With Live +7 DVR factored in, the episode was watched by 11.99 million viewers with a 2.1 in the 18-49 demographics.

===Critical reviews===
"Search and Destroy" received highly positive reviews from critics. Matt Fowler of IGN gave the episode a "great" 8.8 out of 10 rating and wrote in his verdict, "In 'Search and Destroy,' Samaritan wasn't out to recruit, it was out to obliterate. Much like the 'terrorists' it helped destroy back in 'Control-Alt-Delete,' Khan found himself ruined and killed as part of Samaritan's plan to defeat its rivals and dominate humanity. The way it railroaded Khan into prison in order to kill him off was sort of terrifying, and the way it popped up those bollards to stop Reese on the road proved that it could be physically dangerous without human help.

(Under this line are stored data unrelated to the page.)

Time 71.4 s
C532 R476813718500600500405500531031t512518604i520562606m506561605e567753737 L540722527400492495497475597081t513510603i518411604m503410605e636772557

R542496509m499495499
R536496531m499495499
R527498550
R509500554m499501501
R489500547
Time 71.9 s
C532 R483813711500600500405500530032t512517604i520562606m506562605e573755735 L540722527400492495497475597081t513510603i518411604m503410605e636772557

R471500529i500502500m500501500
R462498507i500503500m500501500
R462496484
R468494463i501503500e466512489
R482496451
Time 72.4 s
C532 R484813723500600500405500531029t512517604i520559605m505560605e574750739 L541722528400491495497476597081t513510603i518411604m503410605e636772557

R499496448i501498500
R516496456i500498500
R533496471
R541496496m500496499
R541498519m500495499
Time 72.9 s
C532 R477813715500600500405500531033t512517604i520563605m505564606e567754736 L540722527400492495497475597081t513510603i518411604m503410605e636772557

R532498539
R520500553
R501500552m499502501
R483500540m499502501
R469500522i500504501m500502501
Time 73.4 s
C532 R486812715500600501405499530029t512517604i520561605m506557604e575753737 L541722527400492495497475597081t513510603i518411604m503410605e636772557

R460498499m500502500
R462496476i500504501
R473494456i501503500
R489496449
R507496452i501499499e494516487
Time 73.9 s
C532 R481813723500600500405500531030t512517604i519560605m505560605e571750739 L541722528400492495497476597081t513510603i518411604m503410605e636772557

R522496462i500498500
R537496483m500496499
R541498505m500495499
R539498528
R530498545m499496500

Also, Root and Martine's rivalry makes for fun TV. Their first gun fight was better, but this time Root got to throw out a cool 'places to go, people to kill' line."

Alexa Planje of The A.V. Club gave the episode an "A" grade and wrote, "'Search and Destroy' is not the most cerebral episode of Person of Interest, but that hardly matters when everything from the writing, to the performances, to the technical components are executed at such a high level. This episode is heavy on the action and thrills, not to mention the spare but effective comedy."